Each industry may have its own welding tests that are required as part of the certification process.
When you receive your certificates, every weld and weld position where you passed will be listed.
You must be certified under specific welding codes to qualify for professional positions that include welding responsibilities.
You will be asked to certify in specific welding processes, such as MIG, TIG, and Stick. Different types of welding, such as boilers or pipes, are part of the certification process.
You must also certify your skills on different metal types and thicknesses.

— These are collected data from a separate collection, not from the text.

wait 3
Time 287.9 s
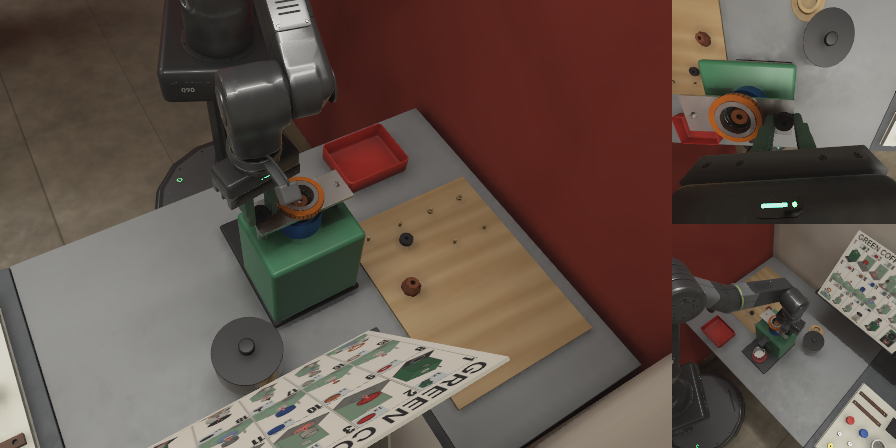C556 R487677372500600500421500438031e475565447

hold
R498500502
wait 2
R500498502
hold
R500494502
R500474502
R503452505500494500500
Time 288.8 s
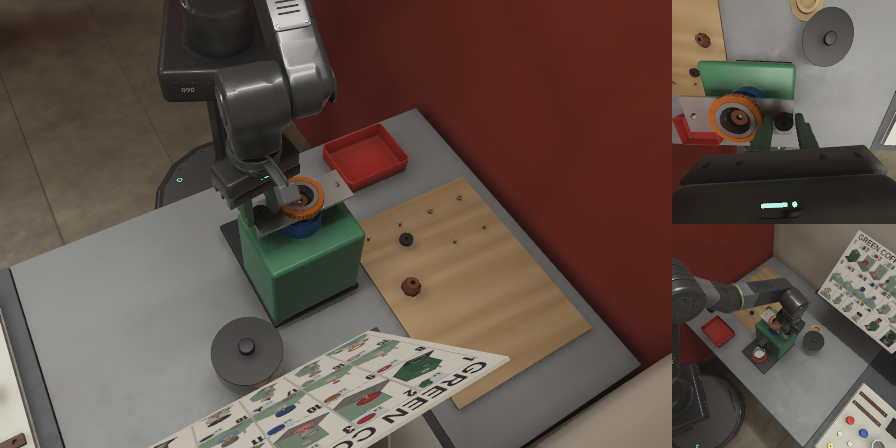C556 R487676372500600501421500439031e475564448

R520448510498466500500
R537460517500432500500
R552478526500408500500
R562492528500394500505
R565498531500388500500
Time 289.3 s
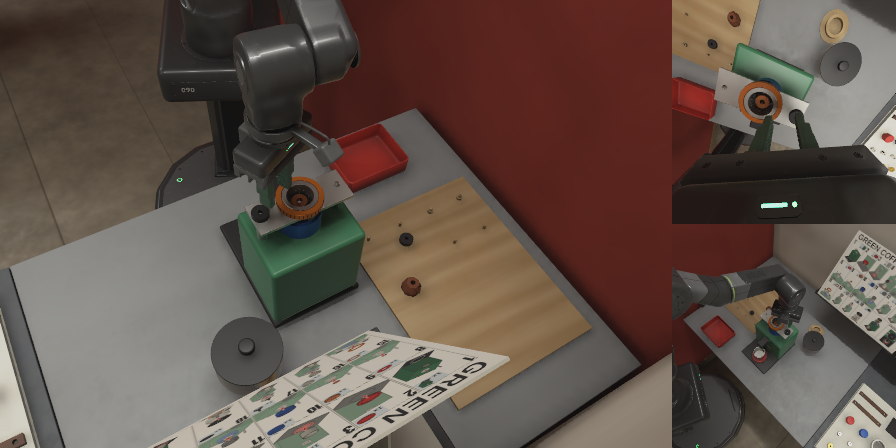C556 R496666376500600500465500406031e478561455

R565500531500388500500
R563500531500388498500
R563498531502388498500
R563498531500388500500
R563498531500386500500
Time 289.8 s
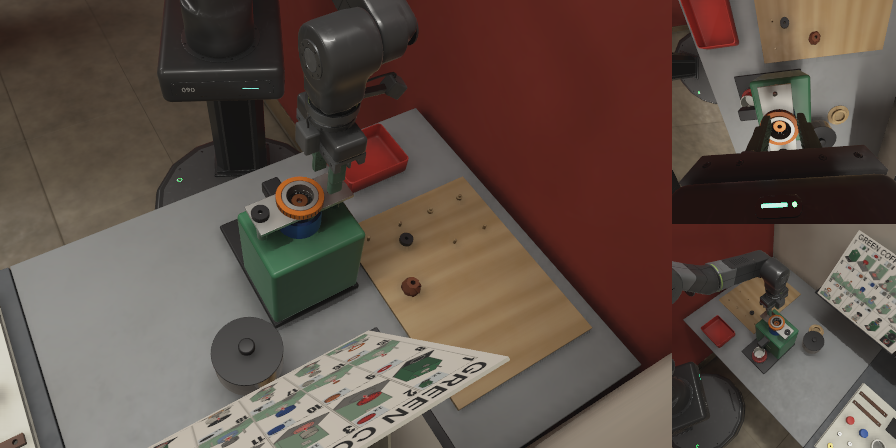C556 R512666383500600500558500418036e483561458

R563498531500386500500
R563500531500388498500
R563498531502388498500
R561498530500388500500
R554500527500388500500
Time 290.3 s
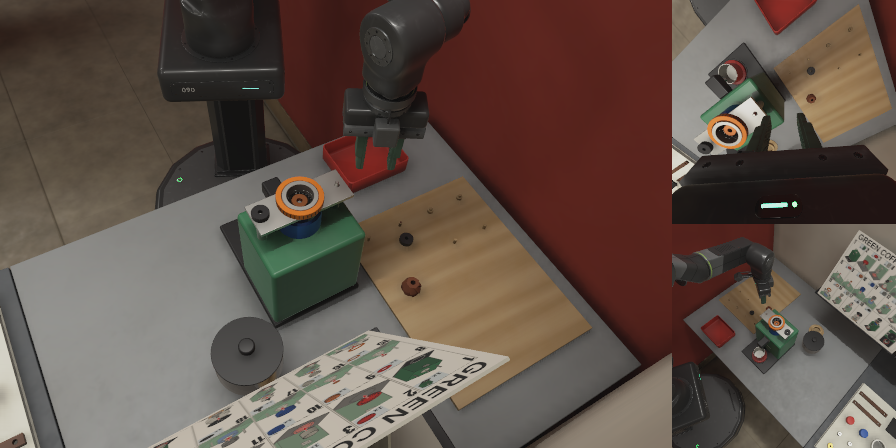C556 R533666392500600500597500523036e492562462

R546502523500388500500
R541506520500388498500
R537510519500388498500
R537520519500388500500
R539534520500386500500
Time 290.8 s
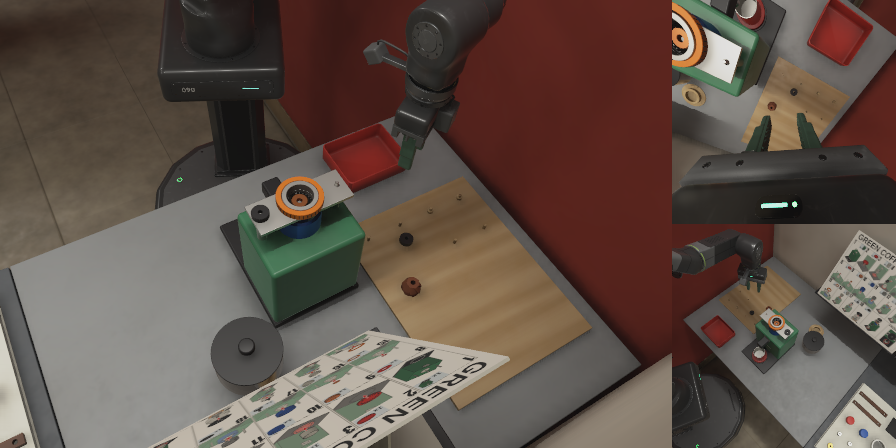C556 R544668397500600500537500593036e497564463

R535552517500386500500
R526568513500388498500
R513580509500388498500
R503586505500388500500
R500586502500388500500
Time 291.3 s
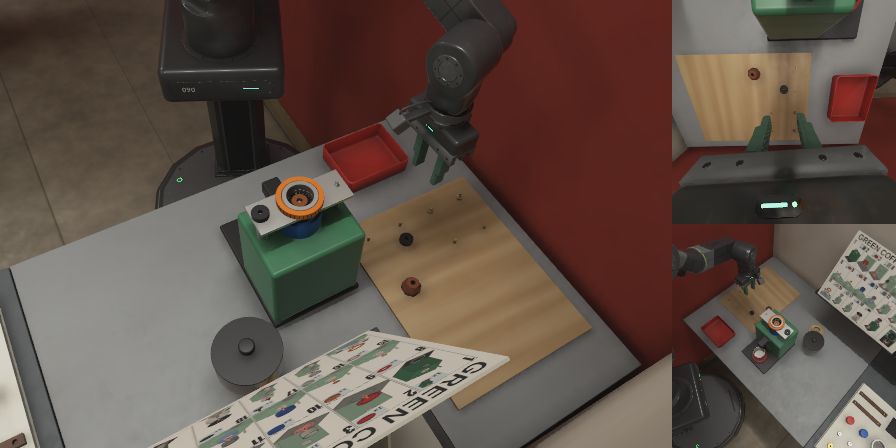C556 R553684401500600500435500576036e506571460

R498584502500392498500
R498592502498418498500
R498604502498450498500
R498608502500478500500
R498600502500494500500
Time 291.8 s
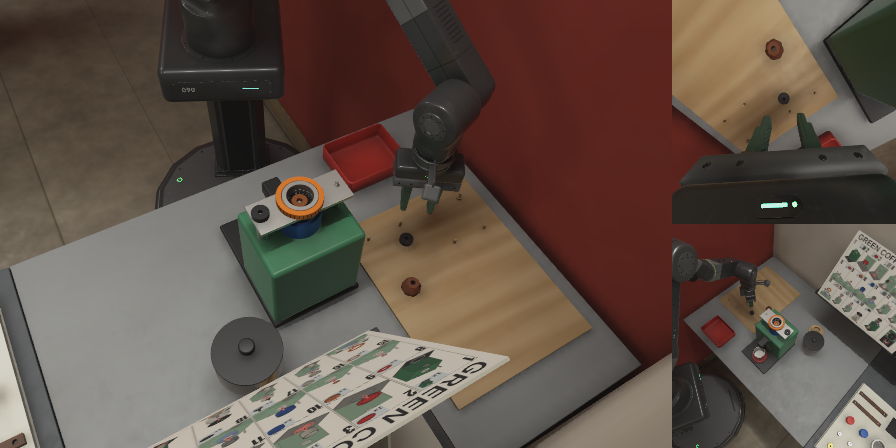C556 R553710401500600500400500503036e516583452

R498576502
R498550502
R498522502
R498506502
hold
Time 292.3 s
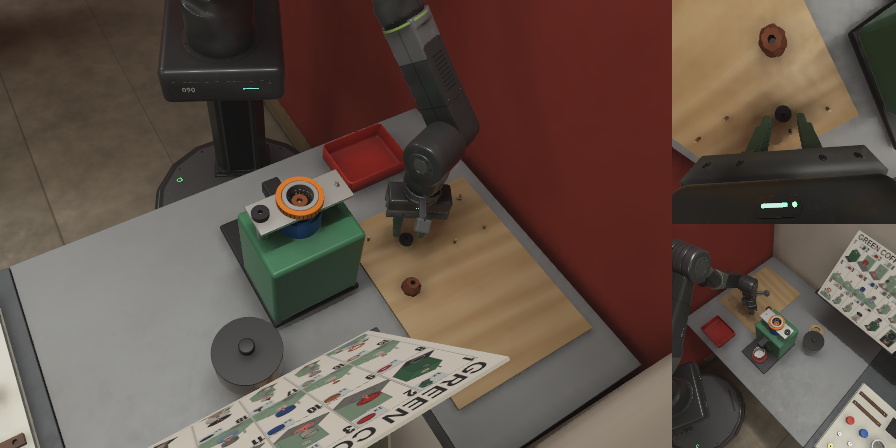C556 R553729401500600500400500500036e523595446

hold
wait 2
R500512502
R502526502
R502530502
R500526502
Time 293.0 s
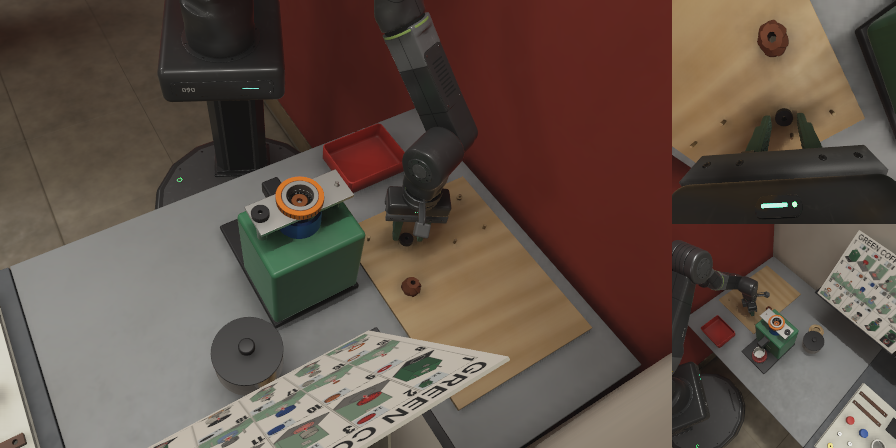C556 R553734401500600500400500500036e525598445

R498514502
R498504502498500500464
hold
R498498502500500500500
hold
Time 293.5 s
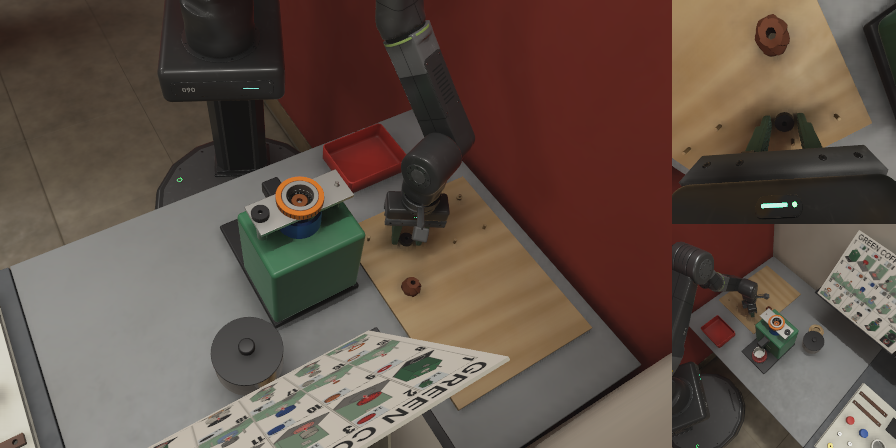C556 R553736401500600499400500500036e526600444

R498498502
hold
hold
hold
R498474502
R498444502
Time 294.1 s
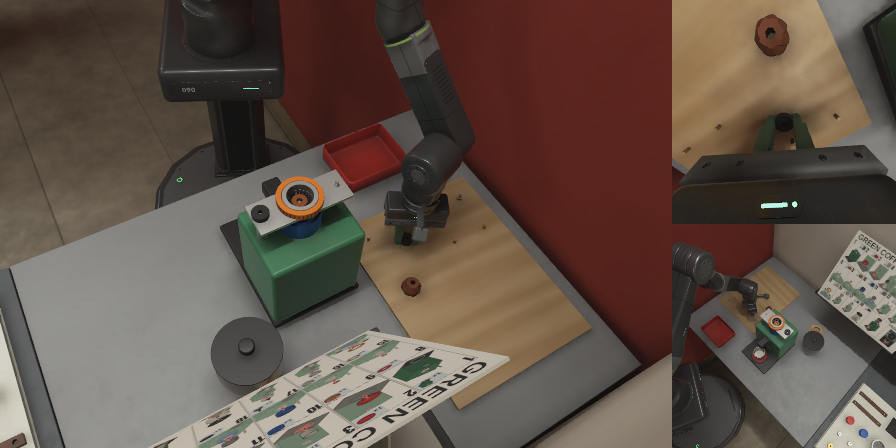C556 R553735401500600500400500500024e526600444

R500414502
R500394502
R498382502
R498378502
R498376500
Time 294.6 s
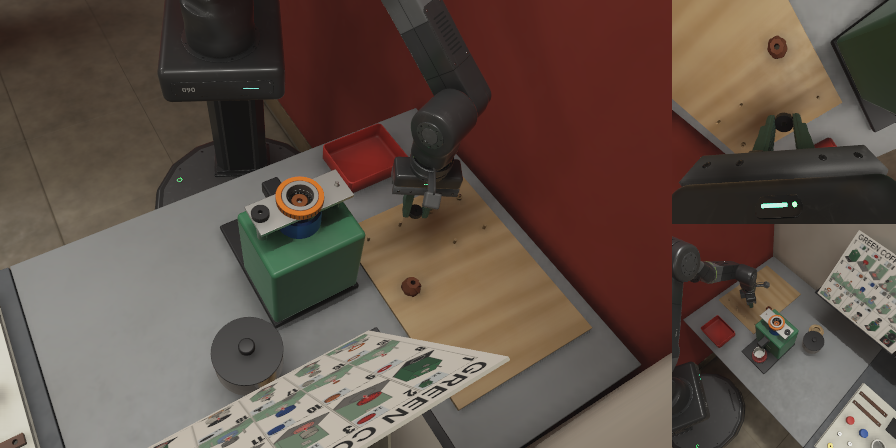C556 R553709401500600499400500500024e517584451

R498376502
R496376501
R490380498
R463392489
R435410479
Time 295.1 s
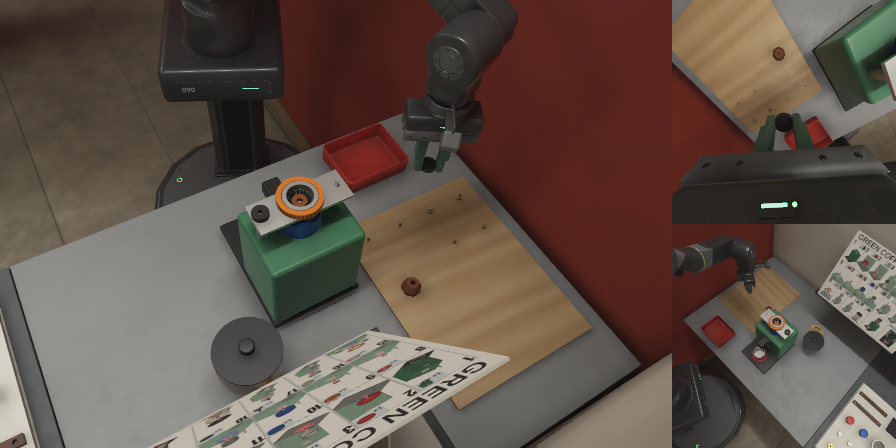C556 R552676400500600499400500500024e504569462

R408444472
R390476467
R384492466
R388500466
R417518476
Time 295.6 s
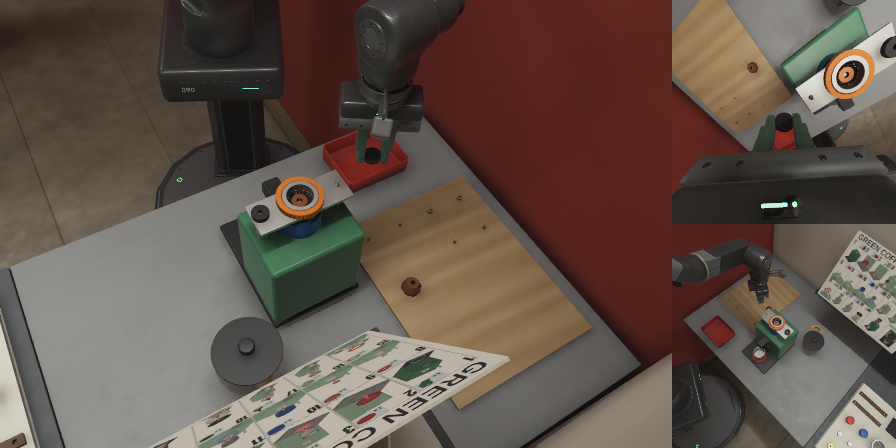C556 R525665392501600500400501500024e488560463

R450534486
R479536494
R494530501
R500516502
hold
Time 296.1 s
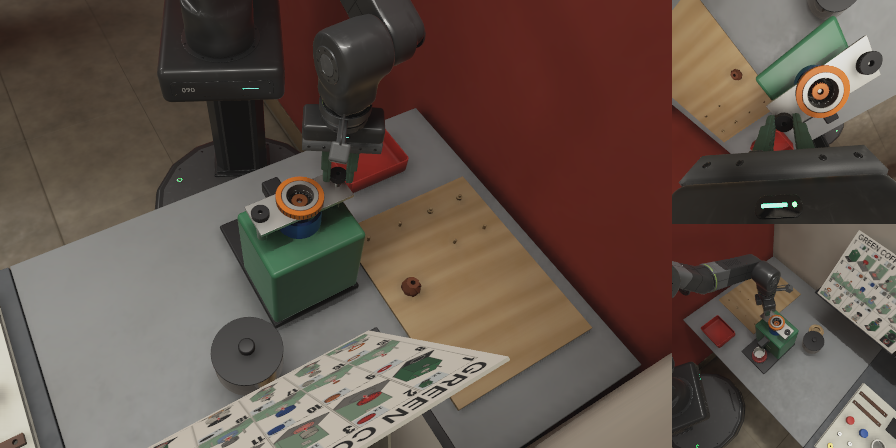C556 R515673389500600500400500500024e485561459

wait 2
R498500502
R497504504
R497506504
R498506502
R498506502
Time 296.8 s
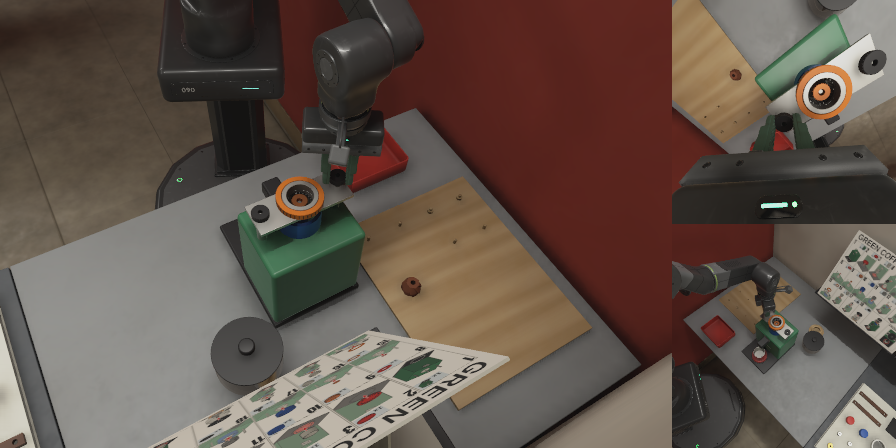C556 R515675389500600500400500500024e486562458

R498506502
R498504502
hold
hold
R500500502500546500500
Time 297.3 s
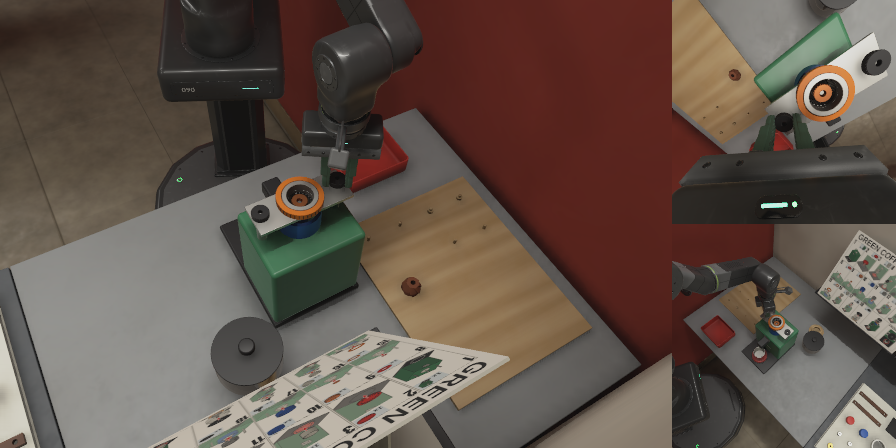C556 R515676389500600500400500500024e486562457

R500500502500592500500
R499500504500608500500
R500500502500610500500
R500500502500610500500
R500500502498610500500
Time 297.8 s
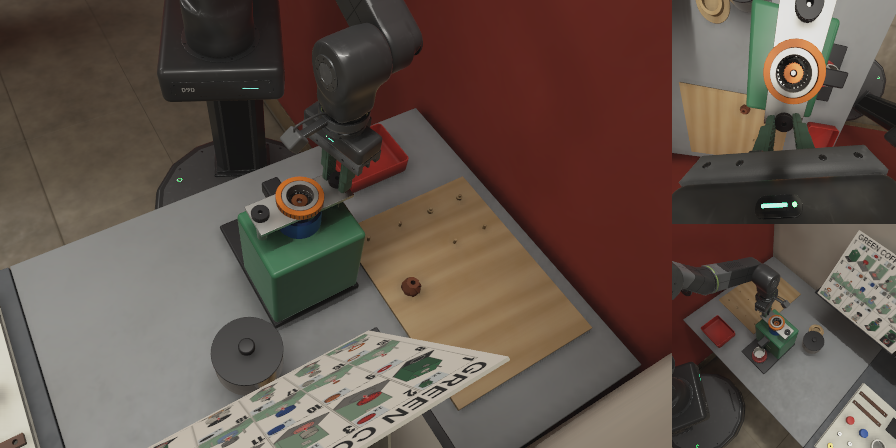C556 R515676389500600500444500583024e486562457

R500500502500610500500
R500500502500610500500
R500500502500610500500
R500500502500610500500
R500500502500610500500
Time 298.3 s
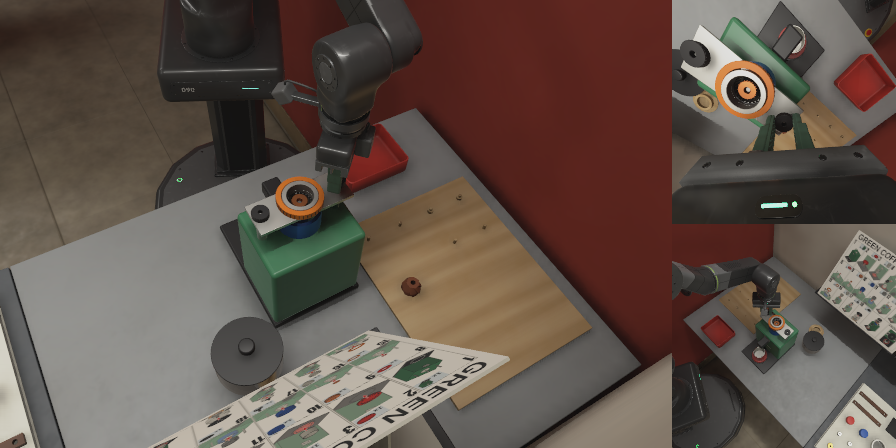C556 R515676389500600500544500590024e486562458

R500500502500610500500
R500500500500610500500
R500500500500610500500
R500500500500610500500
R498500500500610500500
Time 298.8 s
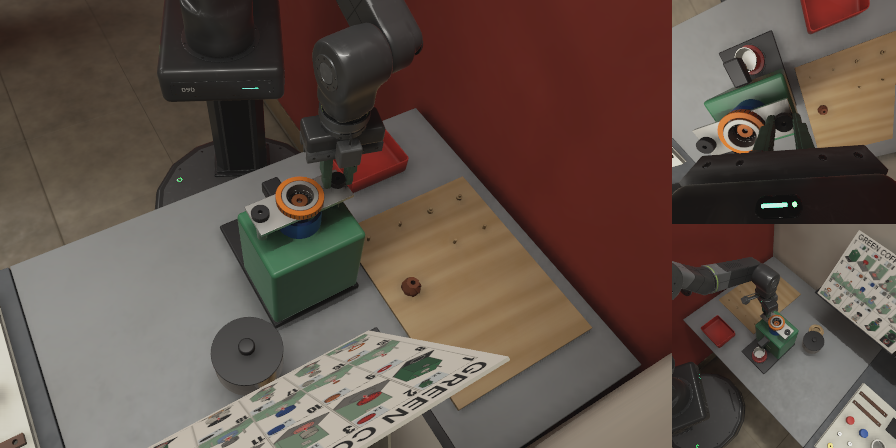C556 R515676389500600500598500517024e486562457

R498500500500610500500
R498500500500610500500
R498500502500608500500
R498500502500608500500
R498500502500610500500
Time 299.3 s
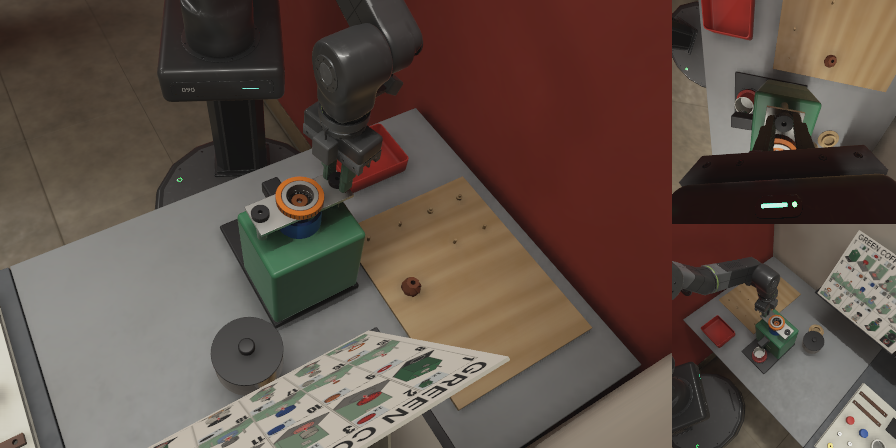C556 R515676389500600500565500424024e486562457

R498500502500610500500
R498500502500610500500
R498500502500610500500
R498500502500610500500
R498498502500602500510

Each certification code provides its own set of standards, skills, and rules which must be met. There are hundreds of different codes available, so a complete list of them is impractical. A list of the common codes and how they’re used from AWS, ASME, API, and the U.S. Department of Defense is available here for reference.
Earning a welding certification will open new career pathways to explore. Find what options are available locally, check online for affordable resources, then begin your pursuit of fun and meaningful career.